The previously mentioned community-driven measures are classified in [22] as measures of commitment to a community. Parau et al. argue that there is also another dimension of the community-driven relevance of a vertex—community importance—and propose a categorization of vertices based on these two dimensions. Commitment is an indicator of the membership strength of a vertex toward its community, while community importance shows how prominent a role the vertex plays for the structure of the community. Parau et al. proposed a community importance measure called community disruption, which assesses the importance of a vertex by examining the effects on the community of removing the vertex from the network. The measure is based on the idea that the removal of an important vertex will cause greater changes in the community (e.g., the community splitting into subcommunities, vertices migrating to other communities) than unimportant vertices. A disadvantage of this measure is that it is computationally intensive.

A category among the community-driven approaches to detect relevant vertices is represented by methods that aim to identify community kernels: the core members of a community.
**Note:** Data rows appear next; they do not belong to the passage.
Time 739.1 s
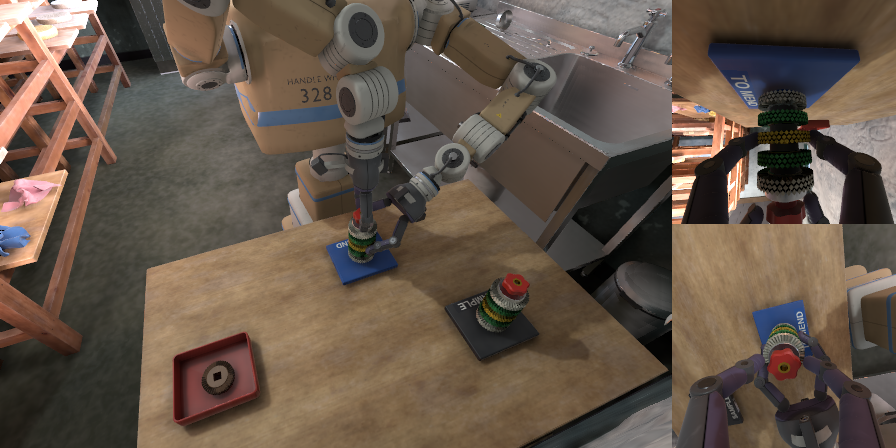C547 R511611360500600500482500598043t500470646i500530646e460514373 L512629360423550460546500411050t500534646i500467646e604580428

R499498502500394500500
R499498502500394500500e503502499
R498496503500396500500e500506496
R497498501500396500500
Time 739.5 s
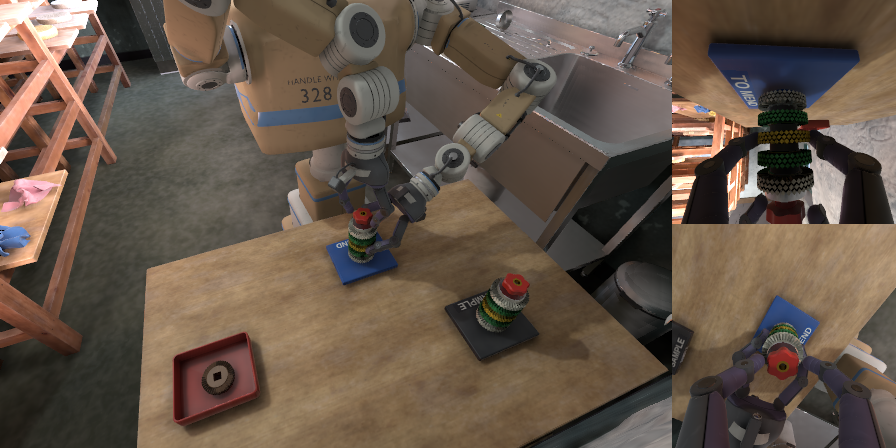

In [25] the kernel of a community consists of influential vertices inside that community: each community is composed of such a kernel and an auxiliary community of nonkernel members. Wang et al. [25] argue that kernel members can be detected with use of a centrality measure such as degree centrality or PageRank followed by a community detection method on these kernels only, but that doing so ignores the connections to auxiliary members. Thus they propose two algorithms to find the kernels and conduct experiments on coauthorship networks and on a Twitter dataset. An extension of these algorithms is presented in [26], where the attributes of vertices (eg, gender, age) are also considered while the community kernels are found. Du et al. [27] found community kernels by using overlapping maximal cliques. They also performed a step of community naming in which they identify the central entities of each community through a central entity resolution algorithm and build a community profile based on them.

3.1.3 Summary

The findings presented in this section suggest that while measures based solely on the topological properties of a network capture important aspects of leadership, there are other factors that can influence the status of a vertex that are not captured by these measures. In the following sections, we examine approaches that consider additional factors to identify opinion leaders.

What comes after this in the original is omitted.